A potential complication is bronchiolitis, an inflammatory infection of the lower airways – which can make it hard to breathe.
Most cases of bronchiolitis are not serious and clear up within a few weeks, but parents should be aware of what to look out for.
NHS England began planning for the potential rise in paediatric respiratory infections in April 2021.
Paediatric units have brought forward their usual winter planning, escalation and emergency processes which will support an increased capacity in terms of beds, workforce and ward supplies.
Health Minister Lord Bethell said: “I remember the long nights in hospital when my eight-week-old daughter fought off RSV.
“The image of her tiny body plugged into those machines and gasping for air will not leave me. I would not wish those moments for anyone.”
He added: ” urge all parents and carers to be alert to the signs of RSV, particularly amongst young children. It’s a nasty bug, so watch out for it.”
Dr Yvonne Doyle, Medical Director at PHE, said: “This winter, we expect levels of common seasonal illnesses such as cold and flu to increase as people mix more and given that fewer people will have built up natural immunity during the pandemic.
“Children under two are at a particular risk of severe infections from common seasonal illnesses.

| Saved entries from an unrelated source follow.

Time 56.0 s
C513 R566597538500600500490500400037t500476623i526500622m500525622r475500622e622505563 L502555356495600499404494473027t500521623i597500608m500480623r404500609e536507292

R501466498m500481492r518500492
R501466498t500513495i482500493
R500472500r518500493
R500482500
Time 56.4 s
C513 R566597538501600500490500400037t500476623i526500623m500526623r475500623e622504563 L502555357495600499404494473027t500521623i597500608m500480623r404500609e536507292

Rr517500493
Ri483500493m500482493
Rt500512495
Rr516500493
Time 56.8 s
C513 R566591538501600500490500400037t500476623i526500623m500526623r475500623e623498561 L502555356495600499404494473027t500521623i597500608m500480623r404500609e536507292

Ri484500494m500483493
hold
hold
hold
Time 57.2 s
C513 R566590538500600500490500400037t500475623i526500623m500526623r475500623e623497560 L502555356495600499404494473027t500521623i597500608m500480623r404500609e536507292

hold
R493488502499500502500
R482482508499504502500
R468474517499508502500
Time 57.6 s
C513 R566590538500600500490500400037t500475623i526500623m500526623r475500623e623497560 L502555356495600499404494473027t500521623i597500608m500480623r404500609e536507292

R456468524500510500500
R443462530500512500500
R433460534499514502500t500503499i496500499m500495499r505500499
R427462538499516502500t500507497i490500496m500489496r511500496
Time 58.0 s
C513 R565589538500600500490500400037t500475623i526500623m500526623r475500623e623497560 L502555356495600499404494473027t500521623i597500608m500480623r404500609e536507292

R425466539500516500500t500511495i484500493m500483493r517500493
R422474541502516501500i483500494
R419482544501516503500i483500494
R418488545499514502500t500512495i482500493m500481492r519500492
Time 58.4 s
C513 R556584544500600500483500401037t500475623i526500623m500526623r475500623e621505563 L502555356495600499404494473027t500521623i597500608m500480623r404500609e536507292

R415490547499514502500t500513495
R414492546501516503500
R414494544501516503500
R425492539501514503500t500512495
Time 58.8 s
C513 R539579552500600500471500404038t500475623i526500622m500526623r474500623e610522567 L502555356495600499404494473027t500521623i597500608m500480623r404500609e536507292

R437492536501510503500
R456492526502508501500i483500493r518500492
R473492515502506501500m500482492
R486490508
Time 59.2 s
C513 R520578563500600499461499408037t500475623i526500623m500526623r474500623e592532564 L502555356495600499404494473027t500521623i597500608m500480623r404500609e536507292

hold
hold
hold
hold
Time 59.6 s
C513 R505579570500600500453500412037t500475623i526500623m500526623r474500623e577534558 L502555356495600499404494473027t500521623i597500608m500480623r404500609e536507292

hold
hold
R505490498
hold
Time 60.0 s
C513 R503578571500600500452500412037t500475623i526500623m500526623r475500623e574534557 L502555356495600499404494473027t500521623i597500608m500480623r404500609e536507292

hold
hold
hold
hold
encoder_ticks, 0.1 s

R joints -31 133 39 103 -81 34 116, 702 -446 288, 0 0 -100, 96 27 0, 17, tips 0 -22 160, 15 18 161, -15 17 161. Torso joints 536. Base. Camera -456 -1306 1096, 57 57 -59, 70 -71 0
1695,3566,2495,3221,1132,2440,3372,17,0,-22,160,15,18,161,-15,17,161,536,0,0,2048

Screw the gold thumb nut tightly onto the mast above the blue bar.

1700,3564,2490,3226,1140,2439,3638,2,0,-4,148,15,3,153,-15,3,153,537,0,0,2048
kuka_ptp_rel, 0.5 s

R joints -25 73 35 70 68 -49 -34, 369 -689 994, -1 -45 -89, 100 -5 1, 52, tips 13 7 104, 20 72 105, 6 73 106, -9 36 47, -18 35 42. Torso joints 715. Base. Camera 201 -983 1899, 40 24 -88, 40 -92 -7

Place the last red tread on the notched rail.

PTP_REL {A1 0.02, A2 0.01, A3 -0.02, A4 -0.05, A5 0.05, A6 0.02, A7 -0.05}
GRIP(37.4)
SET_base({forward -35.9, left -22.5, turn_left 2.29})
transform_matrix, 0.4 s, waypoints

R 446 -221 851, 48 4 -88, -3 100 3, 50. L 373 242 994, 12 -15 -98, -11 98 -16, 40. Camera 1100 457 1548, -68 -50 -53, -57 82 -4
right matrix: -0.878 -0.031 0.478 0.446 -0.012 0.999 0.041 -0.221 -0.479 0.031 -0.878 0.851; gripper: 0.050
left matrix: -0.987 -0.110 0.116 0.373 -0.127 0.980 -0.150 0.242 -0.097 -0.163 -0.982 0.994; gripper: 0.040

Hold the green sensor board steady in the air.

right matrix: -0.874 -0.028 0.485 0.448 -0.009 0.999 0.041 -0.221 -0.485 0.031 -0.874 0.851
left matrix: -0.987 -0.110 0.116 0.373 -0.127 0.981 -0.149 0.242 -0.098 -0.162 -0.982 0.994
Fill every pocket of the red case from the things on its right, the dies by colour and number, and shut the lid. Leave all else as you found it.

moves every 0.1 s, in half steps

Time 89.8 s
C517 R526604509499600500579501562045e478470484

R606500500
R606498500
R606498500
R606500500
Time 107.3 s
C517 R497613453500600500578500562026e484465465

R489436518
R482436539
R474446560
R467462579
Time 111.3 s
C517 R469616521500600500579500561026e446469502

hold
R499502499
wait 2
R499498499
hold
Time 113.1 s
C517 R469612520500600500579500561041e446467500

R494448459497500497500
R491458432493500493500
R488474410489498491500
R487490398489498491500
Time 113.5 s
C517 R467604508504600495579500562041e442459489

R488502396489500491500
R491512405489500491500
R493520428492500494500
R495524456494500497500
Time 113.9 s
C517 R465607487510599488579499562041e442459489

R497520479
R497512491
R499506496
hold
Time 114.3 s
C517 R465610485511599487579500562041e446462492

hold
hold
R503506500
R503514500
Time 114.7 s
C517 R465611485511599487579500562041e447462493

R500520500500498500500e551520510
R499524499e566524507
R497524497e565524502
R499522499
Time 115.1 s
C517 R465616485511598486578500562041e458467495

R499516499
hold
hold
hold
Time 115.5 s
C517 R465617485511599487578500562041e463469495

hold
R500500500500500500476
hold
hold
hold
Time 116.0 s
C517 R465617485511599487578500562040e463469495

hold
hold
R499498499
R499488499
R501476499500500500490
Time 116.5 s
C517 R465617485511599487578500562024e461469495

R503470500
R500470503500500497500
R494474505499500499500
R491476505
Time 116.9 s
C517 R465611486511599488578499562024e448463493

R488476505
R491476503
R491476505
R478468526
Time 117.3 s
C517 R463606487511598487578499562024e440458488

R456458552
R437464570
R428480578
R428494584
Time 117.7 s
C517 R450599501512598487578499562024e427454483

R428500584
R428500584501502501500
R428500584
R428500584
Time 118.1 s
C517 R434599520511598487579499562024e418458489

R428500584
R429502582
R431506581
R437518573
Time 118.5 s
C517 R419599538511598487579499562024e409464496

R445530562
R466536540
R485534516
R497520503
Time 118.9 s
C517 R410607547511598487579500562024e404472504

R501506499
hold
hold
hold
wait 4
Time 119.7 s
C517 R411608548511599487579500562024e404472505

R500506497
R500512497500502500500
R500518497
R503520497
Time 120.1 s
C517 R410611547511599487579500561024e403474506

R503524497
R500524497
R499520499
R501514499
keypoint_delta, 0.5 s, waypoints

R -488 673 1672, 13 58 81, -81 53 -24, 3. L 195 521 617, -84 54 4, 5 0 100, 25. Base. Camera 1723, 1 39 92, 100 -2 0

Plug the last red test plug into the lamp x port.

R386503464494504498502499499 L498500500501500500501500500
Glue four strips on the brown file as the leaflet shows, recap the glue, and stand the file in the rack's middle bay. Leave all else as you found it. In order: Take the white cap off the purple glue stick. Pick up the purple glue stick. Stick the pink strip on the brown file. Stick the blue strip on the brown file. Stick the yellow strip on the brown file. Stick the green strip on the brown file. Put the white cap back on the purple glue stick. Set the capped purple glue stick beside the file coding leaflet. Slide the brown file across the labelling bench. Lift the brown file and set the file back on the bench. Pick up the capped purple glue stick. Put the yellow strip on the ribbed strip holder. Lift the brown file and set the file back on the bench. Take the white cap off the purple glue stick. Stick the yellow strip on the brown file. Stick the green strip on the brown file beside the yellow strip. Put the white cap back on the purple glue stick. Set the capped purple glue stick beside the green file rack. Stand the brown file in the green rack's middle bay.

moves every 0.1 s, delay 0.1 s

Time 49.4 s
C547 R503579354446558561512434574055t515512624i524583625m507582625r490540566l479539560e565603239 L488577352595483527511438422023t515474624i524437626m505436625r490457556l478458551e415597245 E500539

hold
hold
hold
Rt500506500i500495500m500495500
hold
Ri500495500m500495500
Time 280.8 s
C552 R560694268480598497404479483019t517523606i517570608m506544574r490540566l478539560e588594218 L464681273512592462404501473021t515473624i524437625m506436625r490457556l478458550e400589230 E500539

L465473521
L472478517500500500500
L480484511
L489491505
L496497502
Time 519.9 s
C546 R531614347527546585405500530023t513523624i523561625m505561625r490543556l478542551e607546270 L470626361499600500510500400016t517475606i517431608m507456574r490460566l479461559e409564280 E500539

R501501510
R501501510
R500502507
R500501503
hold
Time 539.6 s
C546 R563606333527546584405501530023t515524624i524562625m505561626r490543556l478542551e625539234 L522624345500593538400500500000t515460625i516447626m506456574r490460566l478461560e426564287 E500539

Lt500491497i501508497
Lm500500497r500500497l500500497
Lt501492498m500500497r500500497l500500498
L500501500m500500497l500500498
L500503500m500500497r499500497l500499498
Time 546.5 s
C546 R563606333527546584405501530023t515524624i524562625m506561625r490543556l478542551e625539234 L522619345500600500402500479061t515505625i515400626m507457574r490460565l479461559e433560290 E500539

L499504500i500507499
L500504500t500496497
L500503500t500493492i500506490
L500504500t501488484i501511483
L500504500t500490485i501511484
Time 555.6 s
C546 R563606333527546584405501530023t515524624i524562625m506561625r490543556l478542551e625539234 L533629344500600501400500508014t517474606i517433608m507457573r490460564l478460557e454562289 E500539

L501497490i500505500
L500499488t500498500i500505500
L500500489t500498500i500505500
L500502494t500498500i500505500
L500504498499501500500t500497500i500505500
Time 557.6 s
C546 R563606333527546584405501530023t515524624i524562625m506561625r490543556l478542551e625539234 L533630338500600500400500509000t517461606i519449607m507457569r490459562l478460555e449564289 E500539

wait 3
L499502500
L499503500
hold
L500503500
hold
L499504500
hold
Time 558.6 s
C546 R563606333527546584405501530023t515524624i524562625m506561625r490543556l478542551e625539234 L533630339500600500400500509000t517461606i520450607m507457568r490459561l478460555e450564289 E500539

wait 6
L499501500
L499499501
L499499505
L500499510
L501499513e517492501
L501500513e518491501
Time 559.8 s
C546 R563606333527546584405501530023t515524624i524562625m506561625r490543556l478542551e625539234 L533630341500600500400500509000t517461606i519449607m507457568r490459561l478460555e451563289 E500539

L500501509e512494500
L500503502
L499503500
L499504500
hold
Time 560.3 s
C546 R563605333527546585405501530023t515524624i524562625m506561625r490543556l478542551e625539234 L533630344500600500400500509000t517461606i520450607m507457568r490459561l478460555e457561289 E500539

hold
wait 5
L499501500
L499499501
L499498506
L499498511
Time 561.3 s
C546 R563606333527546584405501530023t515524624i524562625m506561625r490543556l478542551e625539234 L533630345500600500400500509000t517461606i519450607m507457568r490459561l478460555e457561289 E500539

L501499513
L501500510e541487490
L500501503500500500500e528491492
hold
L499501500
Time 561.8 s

“If a child under two is suffering from a cold, keep a close eye on their symptoms and make sure to contact your doctor if they get a high temperature, become breathless or have difficulty feeding.
“It’s important that we carry on with good hygiene habits that we’ve become used to during the pandemic, in order to protect ourselves and those around us.
“This means washing your hands regularly, using a tissue to catch coughs or sneezes and washing your hands afterwards, and staying away from others if you feel unwell.”